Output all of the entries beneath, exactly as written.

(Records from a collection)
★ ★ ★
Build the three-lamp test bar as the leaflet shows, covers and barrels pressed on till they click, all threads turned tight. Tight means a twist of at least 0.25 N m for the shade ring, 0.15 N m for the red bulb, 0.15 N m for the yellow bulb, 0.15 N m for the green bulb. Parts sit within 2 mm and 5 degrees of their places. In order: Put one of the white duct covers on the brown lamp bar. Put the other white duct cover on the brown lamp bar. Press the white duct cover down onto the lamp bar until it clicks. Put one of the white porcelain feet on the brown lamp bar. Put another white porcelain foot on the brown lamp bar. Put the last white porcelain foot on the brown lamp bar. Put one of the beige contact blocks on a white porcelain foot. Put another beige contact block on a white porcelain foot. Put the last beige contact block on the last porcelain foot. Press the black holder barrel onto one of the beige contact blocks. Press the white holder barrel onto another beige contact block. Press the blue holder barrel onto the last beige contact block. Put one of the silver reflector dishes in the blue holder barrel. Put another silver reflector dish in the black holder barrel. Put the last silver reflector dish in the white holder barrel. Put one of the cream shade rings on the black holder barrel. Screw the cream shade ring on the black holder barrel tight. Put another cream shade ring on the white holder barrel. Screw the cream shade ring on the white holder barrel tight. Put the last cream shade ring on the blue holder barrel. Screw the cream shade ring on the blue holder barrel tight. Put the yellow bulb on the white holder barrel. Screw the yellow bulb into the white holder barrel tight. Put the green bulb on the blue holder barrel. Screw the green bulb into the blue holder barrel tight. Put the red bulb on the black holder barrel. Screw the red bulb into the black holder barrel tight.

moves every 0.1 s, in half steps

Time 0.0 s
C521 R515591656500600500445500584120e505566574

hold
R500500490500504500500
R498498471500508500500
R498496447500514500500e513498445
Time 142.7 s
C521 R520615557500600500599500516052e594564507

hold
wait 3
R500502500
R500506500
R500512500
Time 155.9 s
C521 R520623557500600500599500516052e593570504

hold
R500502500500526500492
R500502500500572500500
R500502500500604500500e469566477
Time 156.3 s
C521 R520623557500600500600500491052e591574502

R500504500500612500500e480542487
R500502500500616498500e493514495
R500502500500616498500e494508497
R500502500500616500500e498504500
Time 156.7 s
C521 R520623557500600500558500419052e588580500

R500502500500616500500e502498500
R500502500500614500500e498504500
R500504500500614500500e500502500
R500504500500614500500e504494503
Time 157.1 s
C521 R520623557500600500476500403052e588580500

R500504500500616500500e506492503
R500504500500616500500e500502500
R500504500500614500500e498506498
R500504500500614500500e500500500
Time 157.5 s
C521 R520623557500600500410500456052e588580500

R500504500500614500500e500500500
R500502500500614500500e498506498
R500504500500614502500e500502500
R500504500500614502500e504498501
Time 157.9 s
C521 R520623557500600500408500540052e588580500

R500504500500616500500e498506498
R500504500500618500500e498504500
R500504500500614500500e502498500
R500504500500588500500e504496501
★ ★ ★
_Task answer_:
Build the three-lamp test bar as the leaflet shows, covers and barrels pressed on till they click, all threads turned tight. Tight means a twist of at least 0.25 N m for the shade ring, 0.15 N m for the red bulb, 0.15 N m for the yellow bulb, 0.15 N m for the green bulb. Parts sit within 2 mm and 5 degrees of their places. In order: Put one of the white duct covers on the brown lamp bar. Put the other white duct cover on the brown lamp bar. Press the white duct cover down onto the lamp bar until it clicks. Put one of the white porcelain feet on the brown lamp bar. Put another white porcelain foot on the brown lamp bar. Put the last white porcelain foot on the brown lamp bar. Put one of the beige contact blocks on a white porcelain foot. Put another beige contact block on a white porcelain foot. Put the last beige contact block on the last porcelain foot. Press the black holder barrel onto one of the beige contact blocks. Press the white holder barrel onto another beige contact block. Press the blue holder barrel onto the last beige contact block. Put one of the silver reflector dishes in the blue holder barrel. Put another silver reflector dish in the black holder barrel. Put the last silver reflector dish in the white holder barrel. Put one of the cream shade rings on the black holder barrel. Screw the cream shade ring on the black holder barrel tight. Put another cream shade ring on the white holder barrel. Screw the cream shade ring on the white holder barrel tight. Put the last cream shade ring on the blue holder barrel. Screw the cream shade ring on the blue holder barrel tight. Put the yellow bulb on the white holder barrel. Screw the yellow bulb into the white holder barrel tight. Put the green bulb on the blue holder barrel. Screw the green bulb into the blue holder barrel tight. Put the red bulb on the black holder barrel. Screw the red bulb into the black holder barrel tight.

moves every 0.1 s, in half steps

Time 0.0 s
C521 R515591656500600500445500584120e505566574

hold
R500500490500504500500
R498498471500508500500
R498496447500514500500e513498445
Time 142.7 s
C521 R520615557500600500599500516052e594564507

hold
wait 3
R500502500
R500506500
R500512500
Time 155.9 s
C521 R520623557500600500599500516052e593570504

hold
R500502500500526500492
R500502500500572500500
R500502500500604500500e469566477
Time 156.3 s
C521 R520623557500600500600500491052e591574502

R500504500500612500500e480542487
R500502500500616498500e493514495
R500502500500616498500e494508497
R500502500500616500500e498504500
Time 156.7 s
C521 R520623557500600500558500419052e588580500

R500502500500616500500e502498500
R500502500500614500500e498504500
R500504500500614500500e500502500
R500504500500614500500e504494503
Time 157.1 s
C521 R520623557500600500476500403052e588580500

R500504500500616500500e506492503
R500504500500616500500e500502500
R500504500500614500500e498506498
R500504500500614500500e500500500
Time 157.5 s
C521 R520623557500600500410500456052e588580500

R500504500500614500500e500500500
R500502500500614500500e498506498
R500504500500614502500e500502500
R500504500500614502500e504498501
Time 157.9 s
C521 R520623557500600500408500540052e588580500

R500504500500616500500e498506498
R500504500500618500500e498504500
R500504500500614500500e502498500
R500504500500588500500e504496501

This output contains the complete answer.